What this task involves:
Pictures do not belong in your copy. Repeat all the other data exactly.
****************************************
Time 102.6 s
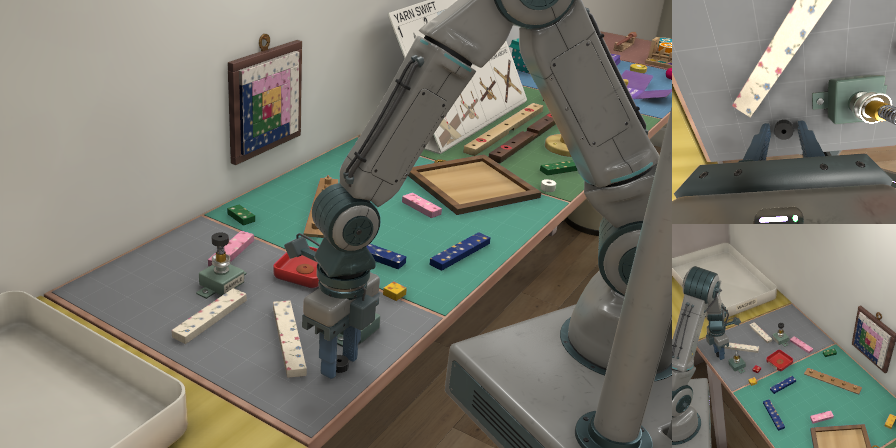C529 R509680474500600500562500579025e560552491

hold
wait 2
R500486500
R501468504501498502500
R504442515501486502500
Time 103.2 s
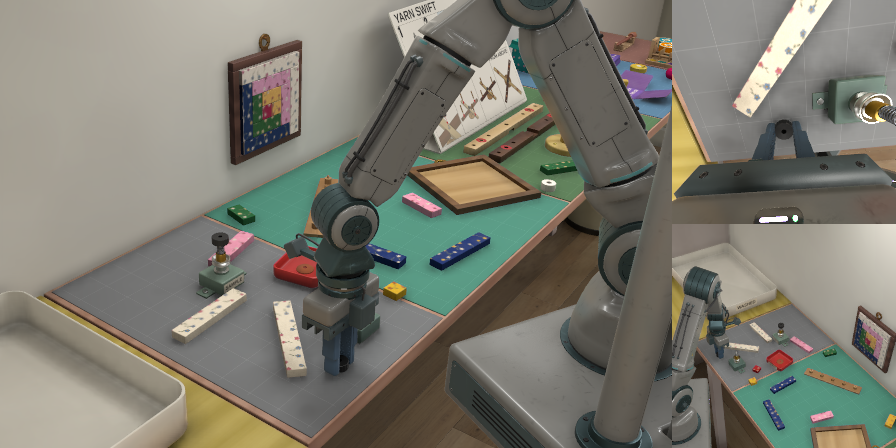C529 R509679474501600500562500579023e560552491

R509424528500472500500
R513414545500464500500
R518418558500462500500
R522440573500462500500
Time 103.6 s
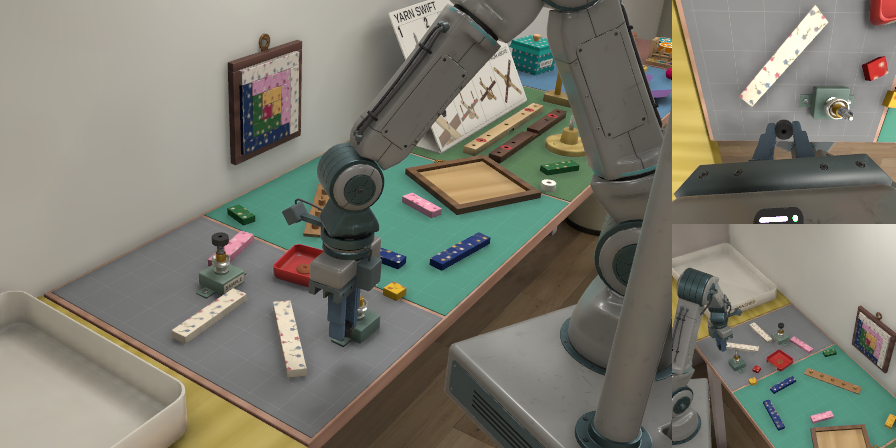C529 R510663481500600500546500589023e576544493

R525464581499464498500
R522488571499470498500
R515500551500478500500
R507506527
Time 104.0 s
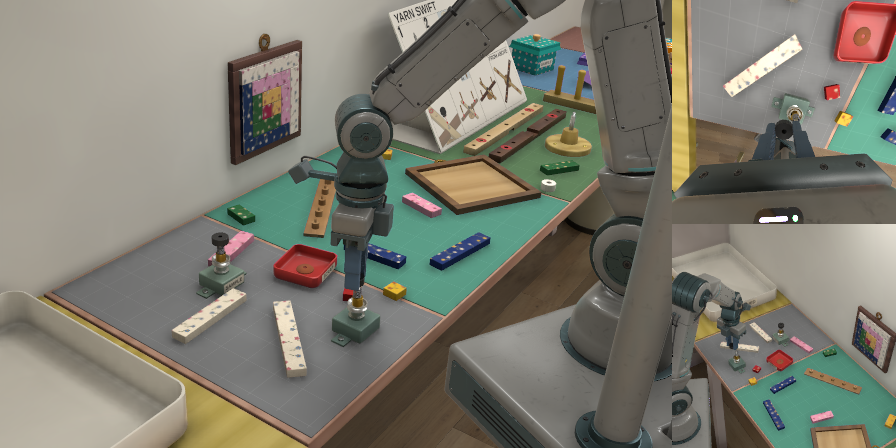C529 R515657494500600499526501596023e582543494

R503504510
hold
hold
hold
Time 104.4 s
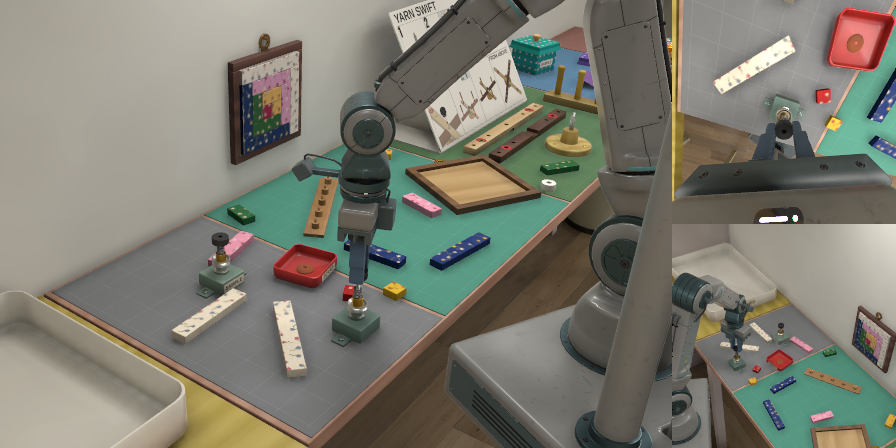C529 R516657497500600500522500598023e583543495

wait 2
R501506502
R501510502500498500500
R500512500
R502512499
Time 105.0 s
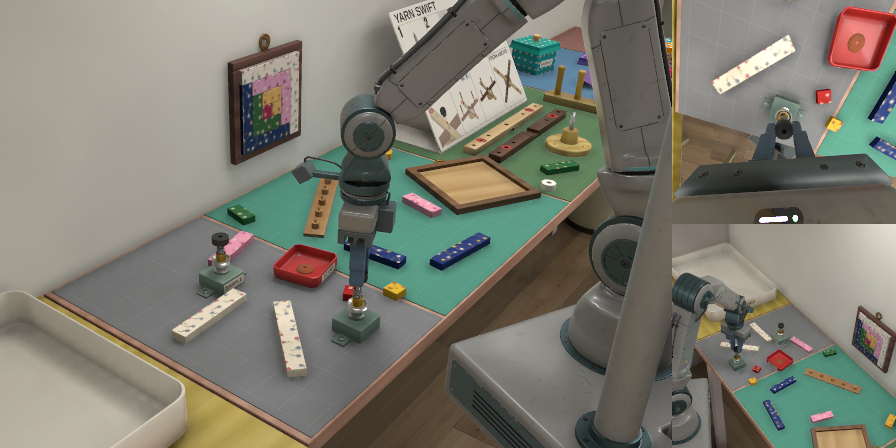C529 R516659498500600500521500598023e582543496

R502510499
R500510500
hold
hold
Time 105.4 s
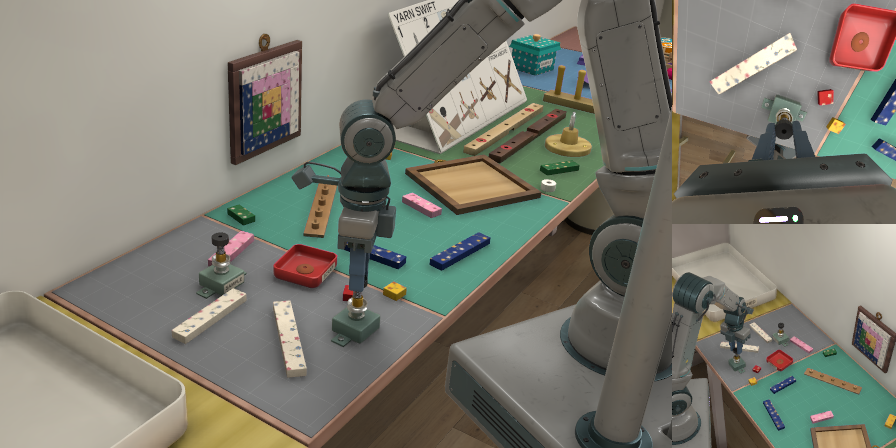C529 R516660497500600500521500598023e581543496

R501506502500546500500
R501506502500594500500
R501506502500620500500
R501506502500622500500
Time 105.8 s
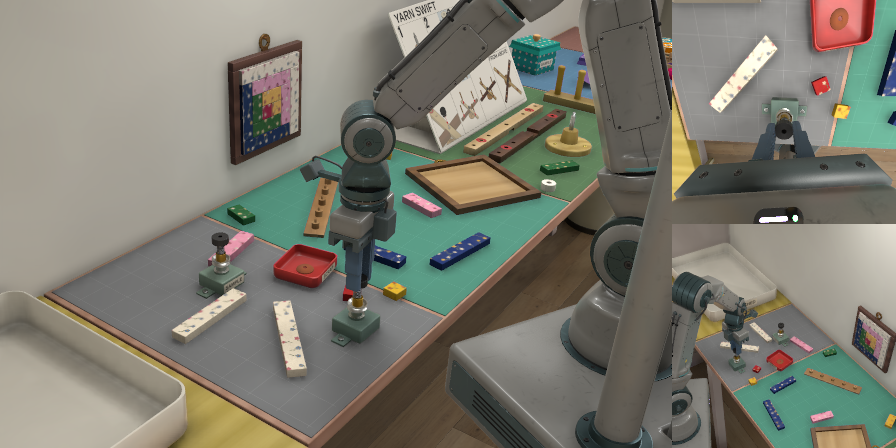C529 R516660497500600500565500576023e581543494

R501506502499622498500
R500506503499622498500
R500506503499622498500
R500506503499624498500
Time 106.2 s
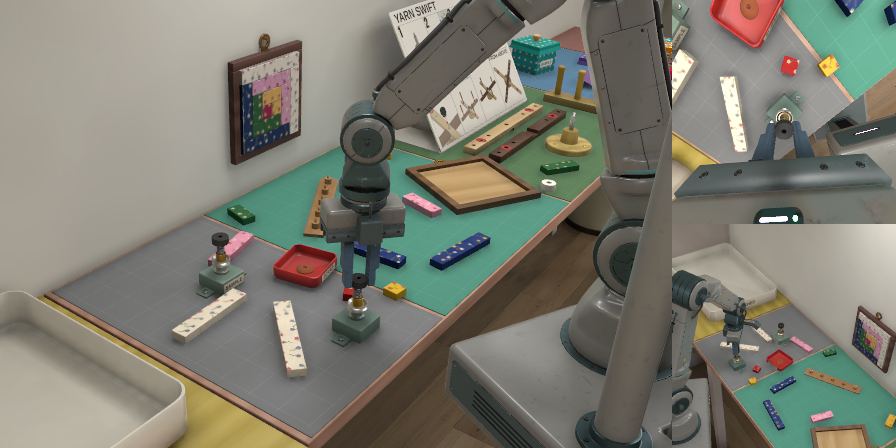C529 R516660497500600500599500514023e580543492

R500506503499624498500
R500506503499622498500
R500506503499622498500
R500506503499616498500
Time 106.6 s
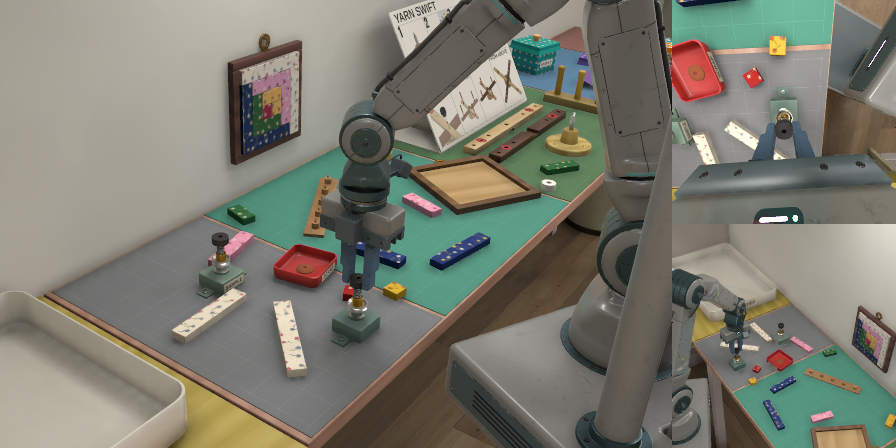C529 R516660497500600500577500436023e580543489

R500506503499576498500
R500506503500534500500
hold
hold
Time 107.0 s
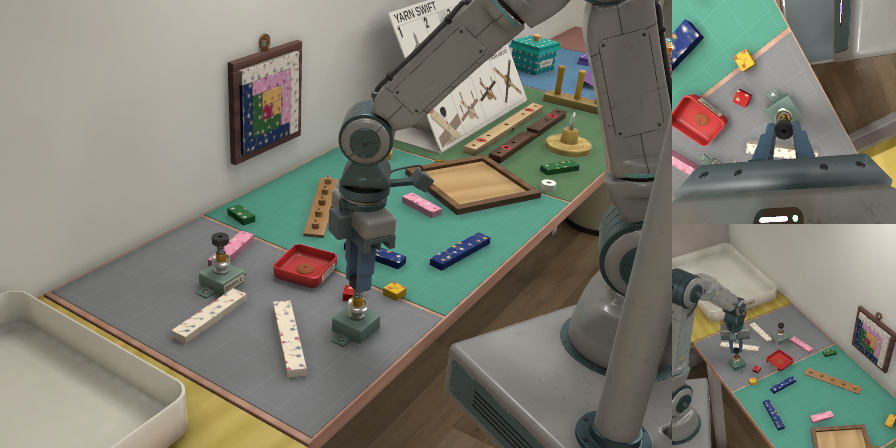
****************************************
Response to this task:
Time 102.6 s
C529 R509680474500600500562500579025e560552491

hold
wait 2
R500486500
R501468504501498502500
R504442515501486502500
Time 103.2 s
C529 R509679474501600500562500579023e560552491

R509424528500472500500
R513414545500464500500
R518418558500462500500
R522440573500462500500
Time 103.6 s
C529 R510663481500600500546500589023e576544493

R525464581499464498500
R522488571499470498500
R515500551500478500500
R507506527
Time 104.0 s
C529 R515657494500600499526501596023e582543494

R503504510
hold
hold
hold
Time 104.4 s
C529 R516657497500600500522500598023e583543495

wait 2
R501506502
R501510502500498500500
R500512500
R502512499
Time 105.0 s
C529 R516659498500600500521500598023e582543496

R502510499
R500510500
hold
hold
Time 105.4 s
C529 R516660497500600500521500598023e581543496

R501506502500546500500
R501506502500594500500
R501506502500620500500
R501506502500622500500
Time 105.8 s
C529 R516660497500600500565500576023e581543494

R501506502499622498500
R500506503499622498500
R500506503499622498500
R500506503499624498500
Time 106.2 s
C529 R516660497500600500599500514023e580543492

R500506503499624498500
R500506503499622498500
R500506503499622498500
R500506503499616498500
Time 106.6 s
C529 R516660497500600500577500436023e580543489

R500506503499576498500
R500506503500534500500
hold
hold
Time 107.0 s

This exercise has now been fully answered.